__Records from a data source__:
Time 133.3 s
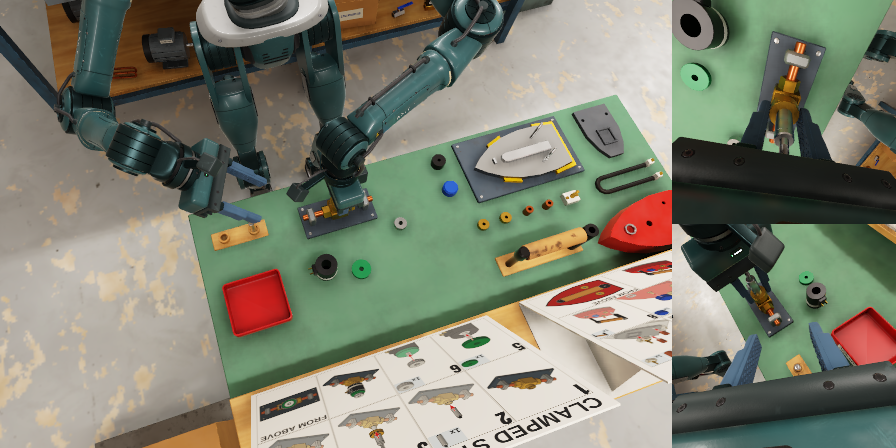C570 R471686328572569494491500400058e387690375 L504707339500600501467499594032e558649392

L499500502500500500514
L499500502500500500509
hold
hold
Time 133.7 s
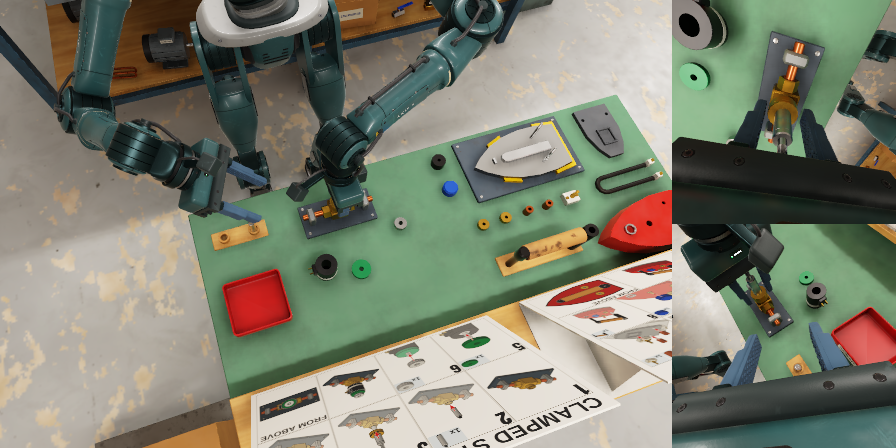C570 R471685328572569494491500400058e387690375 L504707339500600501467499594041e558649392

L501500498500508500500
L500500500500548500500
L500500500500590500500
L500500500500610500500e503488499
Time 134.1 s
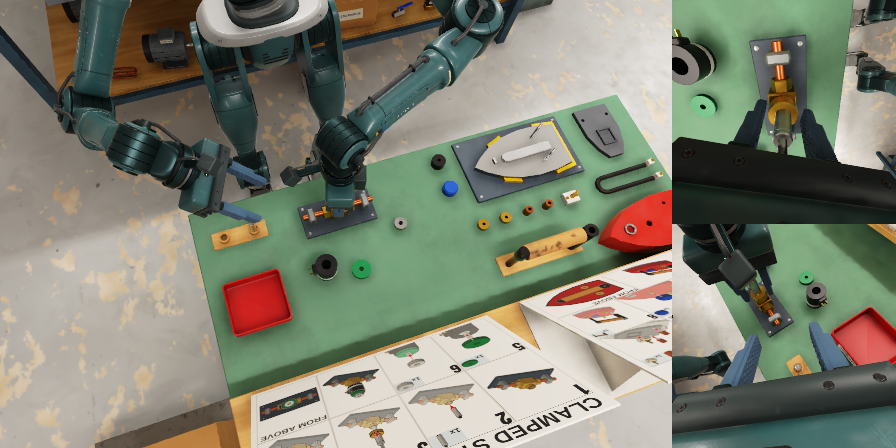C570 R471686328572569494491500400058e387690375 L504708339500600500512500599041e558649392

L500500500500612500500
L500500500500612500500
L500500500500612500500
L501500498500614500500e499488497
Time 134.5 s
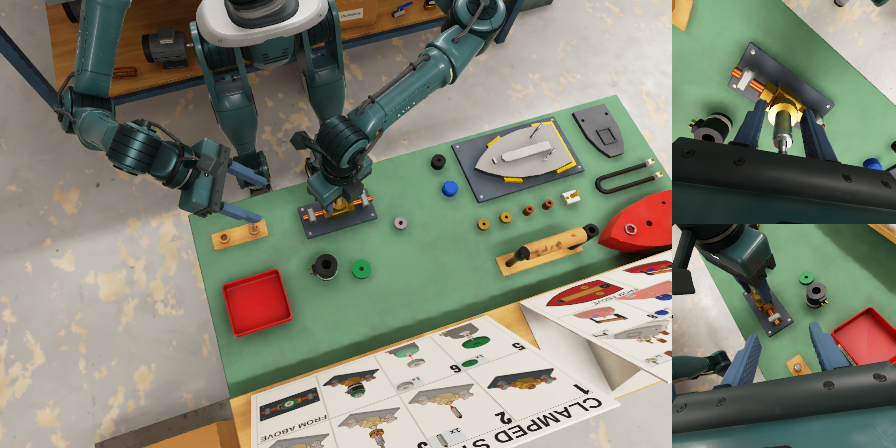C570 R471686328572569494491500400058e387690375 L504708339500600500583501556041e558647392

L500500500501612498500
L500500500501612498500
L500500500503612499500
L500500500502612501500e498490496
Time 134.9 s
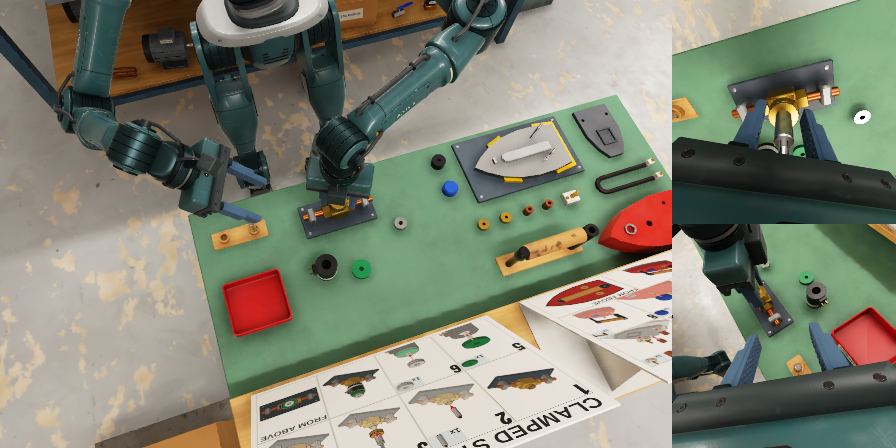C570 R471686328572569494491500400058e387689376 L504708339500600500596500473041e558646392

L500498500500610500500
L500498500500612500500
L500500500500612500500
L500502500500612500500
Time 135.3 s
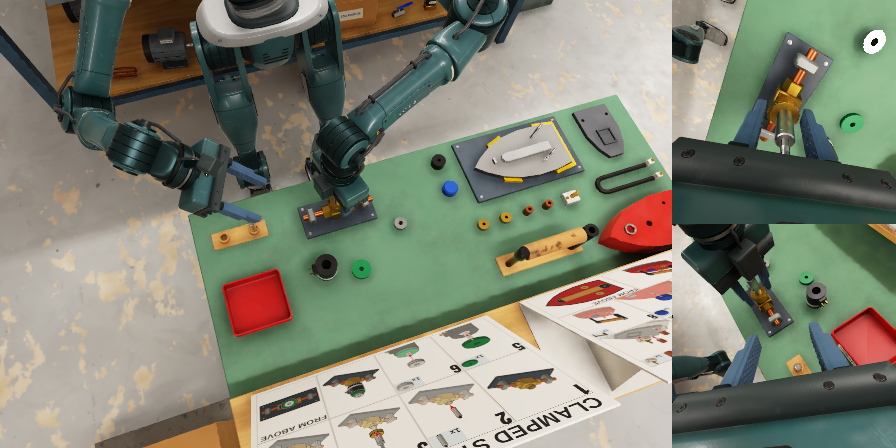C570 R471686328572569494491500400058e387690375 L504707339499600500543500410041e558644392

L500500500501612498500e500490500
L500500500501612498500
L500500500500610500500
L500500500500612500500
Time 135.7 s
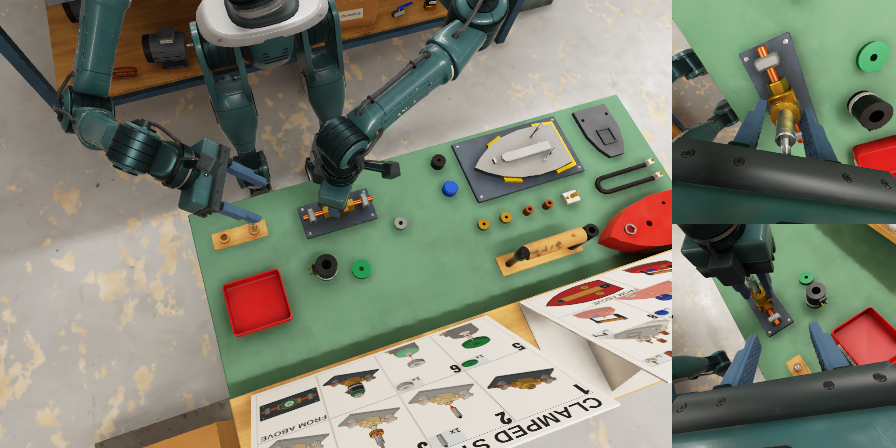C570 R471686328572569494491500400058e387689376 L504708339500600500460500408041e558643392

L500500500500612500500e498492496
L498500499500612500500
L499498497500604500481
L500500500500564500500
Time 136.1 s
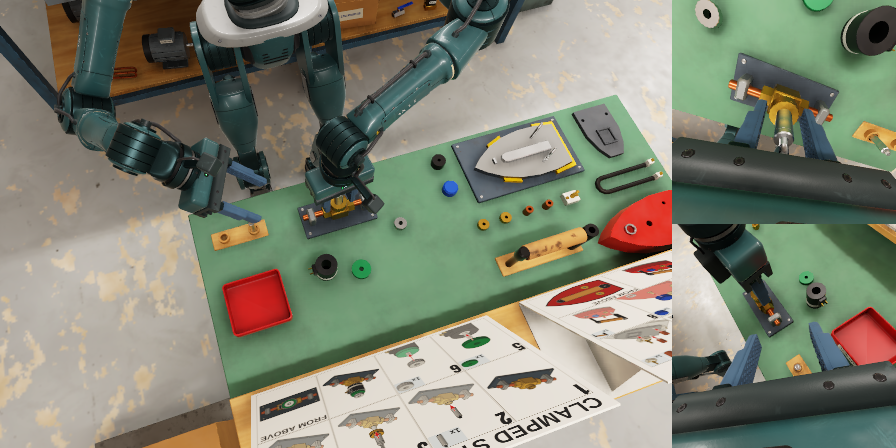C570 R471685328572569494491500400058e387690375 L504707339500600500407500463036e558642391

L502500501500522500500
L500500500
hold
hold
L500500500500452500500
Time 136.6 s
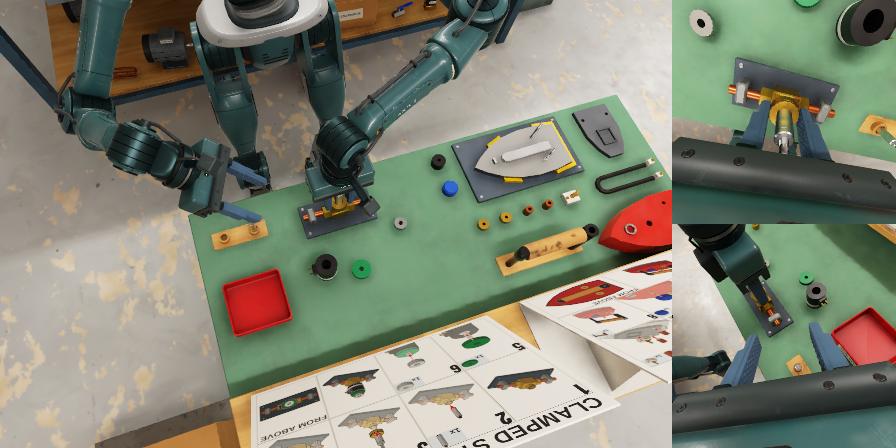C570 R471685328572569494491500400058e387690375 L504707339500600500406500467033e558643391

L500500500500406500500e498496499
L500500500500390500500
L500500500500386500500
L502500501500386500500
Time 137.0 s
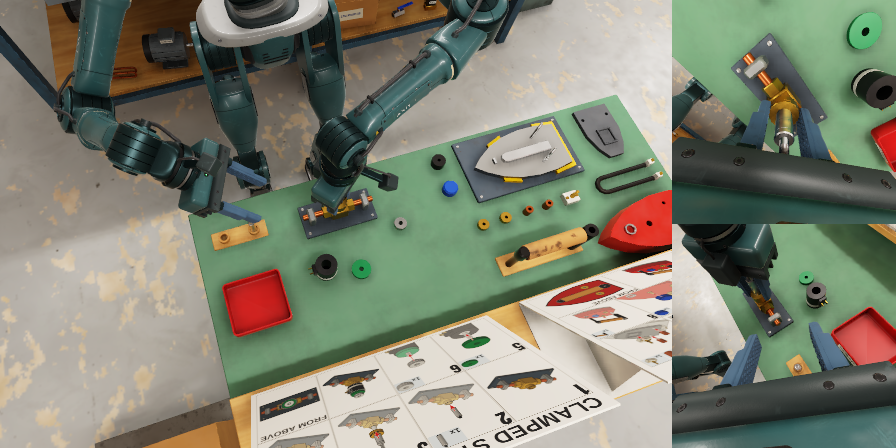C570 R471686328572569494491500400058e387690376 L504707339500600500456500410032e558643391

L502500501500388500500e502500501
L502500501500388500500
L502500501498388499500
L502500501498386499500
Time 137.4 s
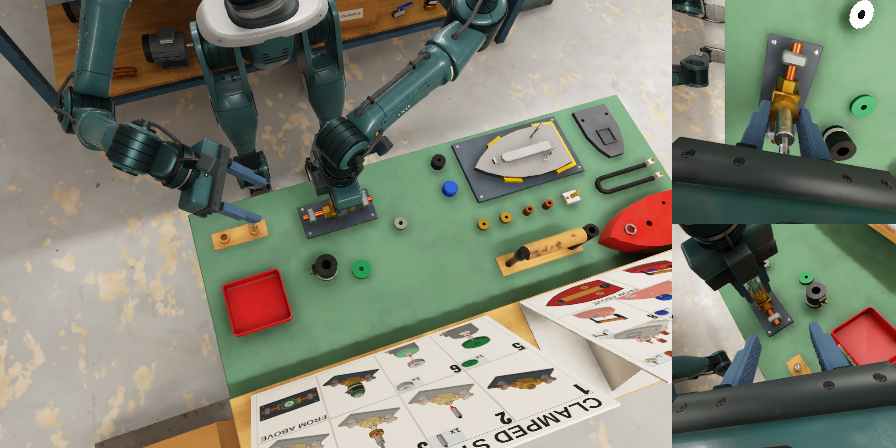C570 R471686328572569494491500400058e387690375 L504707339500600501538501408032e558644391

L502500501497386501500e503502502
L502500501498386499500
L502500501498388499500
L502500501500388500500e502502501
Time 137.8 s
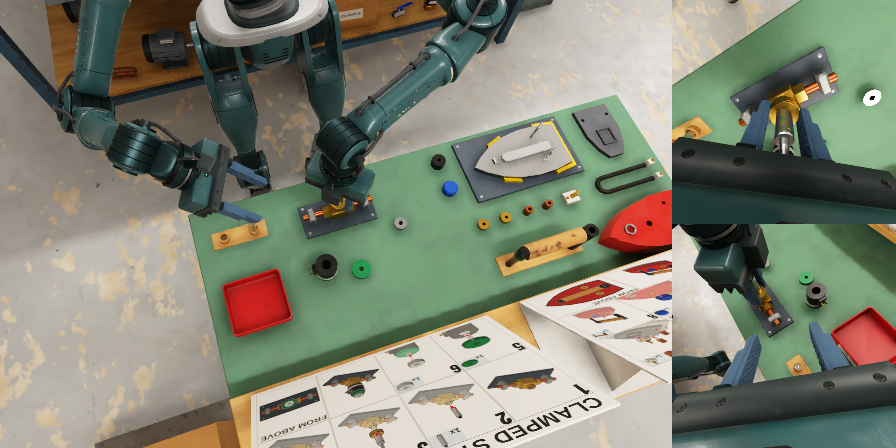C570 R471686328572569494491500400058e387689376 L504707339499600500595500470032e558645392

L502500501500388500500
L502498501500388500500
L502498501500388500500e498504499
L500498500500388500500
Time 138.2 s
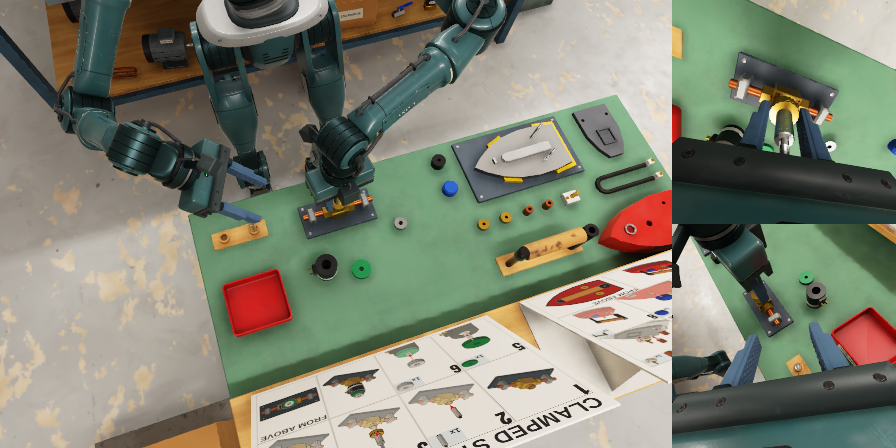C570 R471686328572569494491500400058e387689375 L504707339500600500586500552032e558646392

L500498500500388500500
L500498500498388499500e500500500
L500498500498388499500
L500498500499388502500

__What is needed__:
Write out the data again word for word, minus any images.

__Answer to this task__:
Time 133.3 s
C570 R471686328572569494491500400058e387690375 L504707339500600501467499594032e558649392

L499500502500500500514
L499500502500500500509
hold
hold
Time 133.7 s
C570 R471685328572569494491500400058e387690375 L504707339500600501467499594041e558649392

L501500498500508500500
L500500500500548500500
L500500500500590500500
L500500500500610500500e503488499
Time 134.1 s
C570 R471686328572569494491500400058e387690375 L504708339500600500512500599041e558649392

L500500500500612500500
L500500500500612500500
L500500500500612500500
L501500498500614500500e499488497
Time 134.5 s
C570 R471686328572569494491500400058e387690375 L504708339500600500583501556041e558647392

L500500500501612498500
L500500500501612498500
L500500500503612499500
L500500500502612501500e498490496
Time 134.9 s
C570 R471686328572569494491500400058e387689376 L504708339500600500596500473041e558646392

L500498500500610500500
L500498500500612500500
L500500500500612500500
L500502500500612500500
Time 135.3 s
C570 R471686328572569494491500400058e387690375 L504707339499600500543500410041e558644392

L500500500501612498500e500490500
L500500500501612498500
L500500500500610500500
L500500500500612500500
Time 135.7 s
C570 R471686328572569494491500400058e387689376 L504708339500600500460500408041e558643392

L500500500500612500500e498492496
L498500499500612500500
L499498497500604500481
L500500500500564500500
Time 136.1 s
C570 R471685328572569494491500400058e387690375 L504707339500600500407500463036e558642391

L502500501500522500500
L500500500
hold
hold
L500500500500452500500
Time 136.6 s
C570 R471685328572569494491500400058e387690375 L504707339500600500406500467033e558643391

L500500500500406500500e498496499
L500500500500390500500
L500500500500386500500
L502500501500386500500
Time 137.0 s
C570 R471686328572569494491500400058e387690376 L504707339500600500456500410032e558643391

L502500501500388500500e502500501
L502500501500388500500
L502500501498388499500
L502500501498386499500
Time 137.4 s
C570 R471686328572569494491500400058e387690375 L504707339500600501538501408032e558644391

L502500501497386501500e503502502
L502500501498386499500
L502500501498388499500
L502500501500388500500e502502501
Time 137.8 s
C570 R471686328572569494491500400058e387689376 L504707339499600500595500470032e558645392

L502500501500388500500
L502498501500388500500
L502498501500388500500e498504499
L500498500500388500500
Time 138.2 s
C570 R471686328572569494491500400058e387689375 L504707339500600500586500552032e558646392

L500498500500388500500
L500498500498388499500e500500500
L500498500498388499500
L500498500499388502500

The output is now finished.